Le diverse avventure dei rônini mentre cercavano di raggiungere il loro scopo, porgono al romanziere l'occasione di fare una svariata e vivacissima pittura della vita giapponese di tutte le classi. Mi duole che la tirannia dello spazio non permetta di dare estratti di altre caratteristiche scene; scene altamente tragiche come quella dove la vecchia madre del cavalier Comunale, uno dei rônini, si ammazza per levar al figliuolo l'ostacolo del suo affetto che poteva farlo esitare nell'intrapresa vendetta; scene divertenti come l'episodio del dottor Villa-Farfalla, un ciarlatano che può dar dei punti ai suoi colleghi europei; scene di passione gentili come l'altro episodio graziosissimo della signorina Tranquilla; scene dove anche il supernaturale ha la sua parte, quando il dio Volpe prende le sembianze di un familiare del cavalier Fianco della Costa, caduto ammalato d'occhi lontano dalla sua famiglia, e lo serve umilmente fino all'arrivo di quel familiare che così fa scoprire lo strano raddoppiamento di persona.
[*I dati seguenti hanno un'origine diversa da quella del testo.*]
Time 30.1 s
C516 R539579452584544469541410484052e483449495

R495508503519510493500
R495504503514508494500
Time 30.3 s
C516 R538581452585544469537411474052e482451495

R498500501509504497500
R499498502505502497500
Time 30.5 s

«Se il lettore desidera assicurarsi dell'autenticità del fatto — aggiunge a questo proposito l'autore, — vada nel quartiere della Collina blu; vi troverà l'altare che gli abitanti del vicinato mantengono con molta cura. E con tutto questo c'è ancora degli scettici che ghignano quando si parla del potere soprannaturale del dio Volpe!».
Le tombe del principe d'Ako e dei quarantasette rônini esistono ancora nel cimitero del tempio di Sengakugi, sotto l'ombra de' pini maestosi, circondate da un ricinto di pali. In un cortile del convento presso una cappella dedicata al bosatù Kuau-où veggonsi le loro statue abilmente scolpite in legno, colle faccie dipinte, cogli abiti riprodotti benissimo in lacca e l'arma prediletta a ognuno di essi.
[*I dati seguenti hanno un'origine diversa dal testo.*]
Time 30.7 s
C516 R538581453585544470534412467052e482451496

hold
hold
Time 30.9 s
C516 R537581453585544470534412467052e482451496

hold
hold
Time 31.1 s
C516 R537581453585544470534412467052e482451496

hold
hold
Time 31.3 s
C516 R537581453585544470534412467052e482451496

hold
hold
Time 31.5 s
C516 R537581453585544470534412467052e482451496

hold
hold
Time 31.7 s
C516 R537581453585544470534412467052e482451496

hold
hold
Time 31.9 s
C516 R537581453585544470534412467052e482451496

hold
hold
Nei Tales of old Japan del Mitford si legge che nel 1868 un rônin andò ad aprirsi il ventre fra quelle tombe perché avevano rifiutato di accettarlo fra i samuraï della famiglia Coscia di Nagato ritenuta da lui la più nobile del paese. Il Mitford potè vedere le reliquie dei rônini gelosamente conservate e prender copia di alcuni manoscritti che trovansi fra esse.
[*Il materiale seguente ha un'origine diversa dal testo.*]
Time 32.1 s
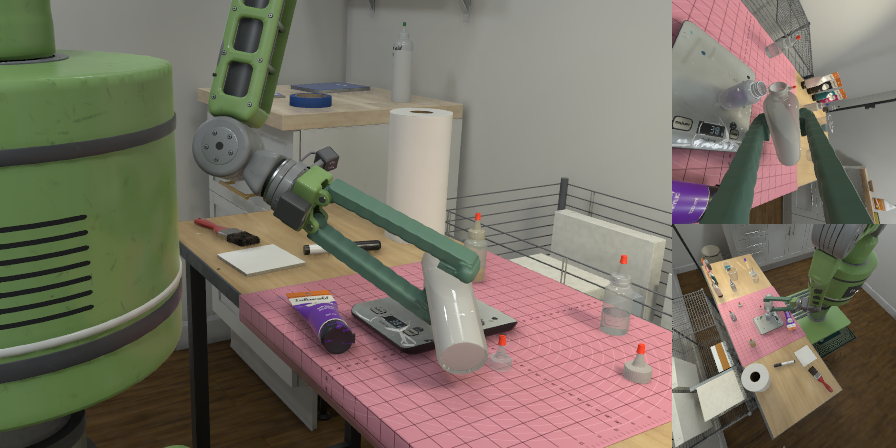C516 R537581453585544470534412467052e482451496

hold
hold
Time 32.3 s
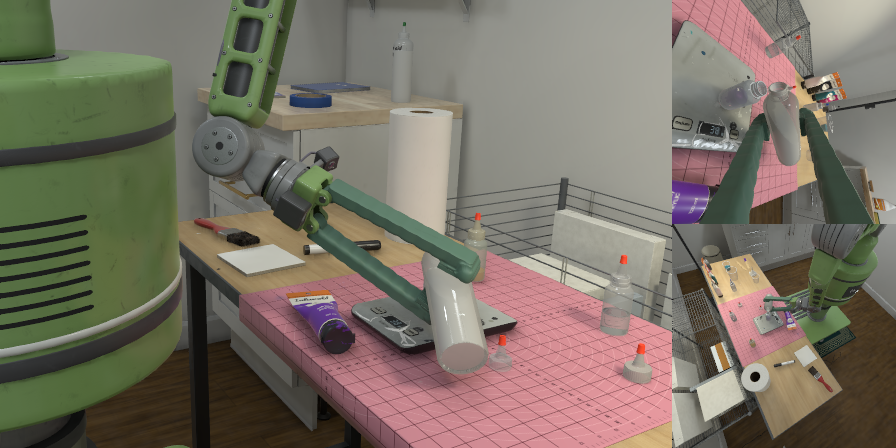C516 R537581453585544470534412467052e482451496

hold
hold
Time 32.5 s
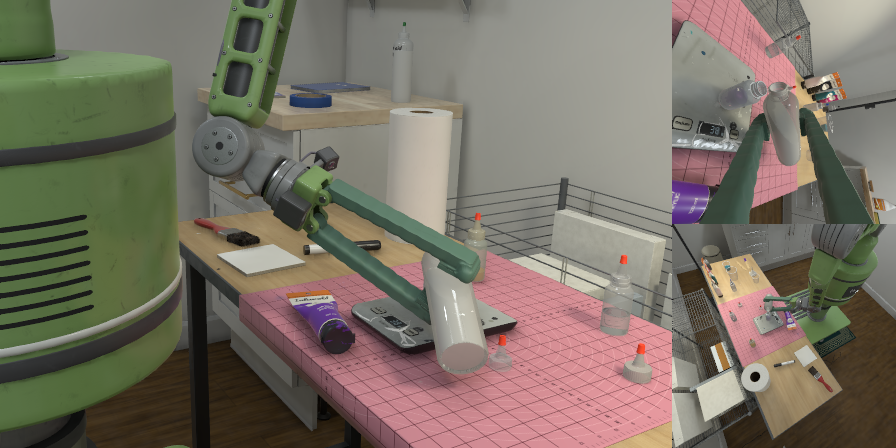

Quell'eroismo, già diventato leggendario, scalda le immaginazioni popolari e prende quasi forma di un mistero religioso. Forse per questo è proibito di far conoscere i veri nomi dei rônini e alcuni episodî dell'impresa. Le molte versioni spurie della storia dei quarantasette devon esser prodotte da tale divieto.
Pare che il romanzo del Tamenaga sia una delle versioni più pure. Ve n'ha alcune dove tutto è arruffato in modo da rendere il racconto irriconoscibile. Un principe giapponese e la sua Corte nel secolo XV del professor Severini è appunto la traduzione di una di queste; ma non ho potuto vederla.
Dirò, per finire, che i lettori italiani leggerebbero certamente con vivissimo interesse la storia dei fedeli rônini tradotta nella loro lingua. E se a questo lavoro volesse dedicarsi il nostro valente professor Severini, sarebbe superfluo il raccomandargli di darci una semplice letterale traduzione e non un sacrilego rimaneggiamento simile a questo che il giapponese Shiouichiro Saito e il signor Edward Grecy hanno osato di fare.